What’s even odder is when the guitar amp is sat on the floor directly behind them so it’s pointing at the back of their calve muscles. The only people at the gig who’ll get the full force of a guitar amp set up like that is the front row of the audience, and it’s probably not going to be a pleasant experience.
Putting a guitarist’s amp to their side often kills two birds with one stone. The guitarist can hear themselves clearer and the harsher frequencies are focused on stage instead of at the audience or the sound engineer. As this drastically reduces the amount of sound the audience hear directly from the amp some of the mic’d up sound can then be added to FOH to help create a balanced mix. This is also means the guitarists don’t have to sacrifice their golden tone by turning down the amp.
If the guitar amp is a closed back design then placing the speaker in front of and angled up at the guitarist would be even better. Unfortunately this isn’t usually an option because of the size of the amp or the space available on stage and doesn’t work well with hollow or semi hollow body guitars because of their tendency to feed back.
Much like with cymbals and snare drums, loud guitar amps leak into vocal mics and cause problems. However, this problem isn’t exclusively for small stages. Even guitarists on large stages cause this problem too so positioning cabinets is a big issue at any level of the music biz.
Check out these photos of the Boss’ Marshall quads angled way back so his guitar sound doesn’t blast into his vocal microphone.
An extravagant solution to the loud guitar amps issue is housing them in ‘live in’ cases which have microphones inside them, as done by rock Gods Metallica. This way the speaker is in it’s one little isolation booth and won’t bother anyone, even if it’s turned up to 11.

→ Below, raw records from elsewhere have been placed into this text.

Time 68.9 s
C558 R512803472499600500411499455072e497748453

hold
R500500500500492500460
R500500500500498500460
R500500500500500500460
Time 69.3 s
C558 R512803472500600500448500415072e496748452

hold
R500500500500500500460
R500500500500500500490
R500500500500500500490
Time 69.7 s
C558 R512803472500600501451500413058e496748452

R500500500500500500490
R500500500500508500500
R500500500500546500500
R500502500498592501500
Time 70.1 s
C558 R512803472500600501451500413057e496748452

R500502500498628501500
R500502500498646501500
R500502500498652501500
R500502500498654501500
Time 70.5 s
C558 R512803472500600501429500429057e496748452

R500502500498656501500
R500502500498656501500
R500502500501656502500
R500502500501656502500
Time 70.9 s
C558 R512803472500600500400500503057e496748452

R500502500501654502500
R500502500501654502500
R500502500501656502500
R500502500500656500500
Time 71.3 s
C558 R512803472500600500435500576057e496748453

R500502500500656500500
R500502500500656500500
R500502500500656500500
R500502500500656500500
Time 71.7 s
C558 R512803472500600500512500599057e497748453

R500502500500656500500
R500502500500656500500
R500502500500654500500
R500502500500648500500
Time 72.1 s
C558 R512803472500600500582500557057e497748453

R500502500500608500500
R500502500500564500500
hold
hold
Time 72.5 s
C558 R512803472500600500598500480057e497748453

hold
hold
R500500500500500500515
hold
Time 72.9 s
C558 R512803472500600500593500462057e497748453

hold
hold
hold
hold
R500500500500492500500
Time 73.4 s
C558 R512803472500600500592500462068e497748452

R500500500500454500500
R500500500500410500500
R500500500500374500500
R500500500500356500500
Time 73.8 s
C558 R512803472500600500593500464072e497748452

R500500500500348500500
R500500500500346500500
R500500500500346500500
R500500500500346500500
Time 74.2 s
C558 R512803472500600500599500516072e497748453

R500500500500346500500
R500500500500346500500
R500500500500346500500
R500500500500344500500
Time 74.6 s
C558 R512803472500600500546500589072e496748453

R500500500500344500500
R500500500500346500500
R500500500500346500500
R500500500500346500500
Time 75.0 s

A more cost effective solution are perspex screens. These are widely available and do a great job of containing the sound of loud amps and isolating microphones giving a more direct guitar sound.
Another suggestion is turning an offending amp 180 degrees away from the audience. Obviously this only works with closed back cabinets and works especially well when the back wall of the stage is covered by a thick curtain.
I hope that some of these suggestions might come in handy at some point for both musicians and engineers alike. Unfortunately venues are often not the best sounding environments for bands to perform in so anything that can help improve the on stage sound can go along way towards making the best of a bad situation.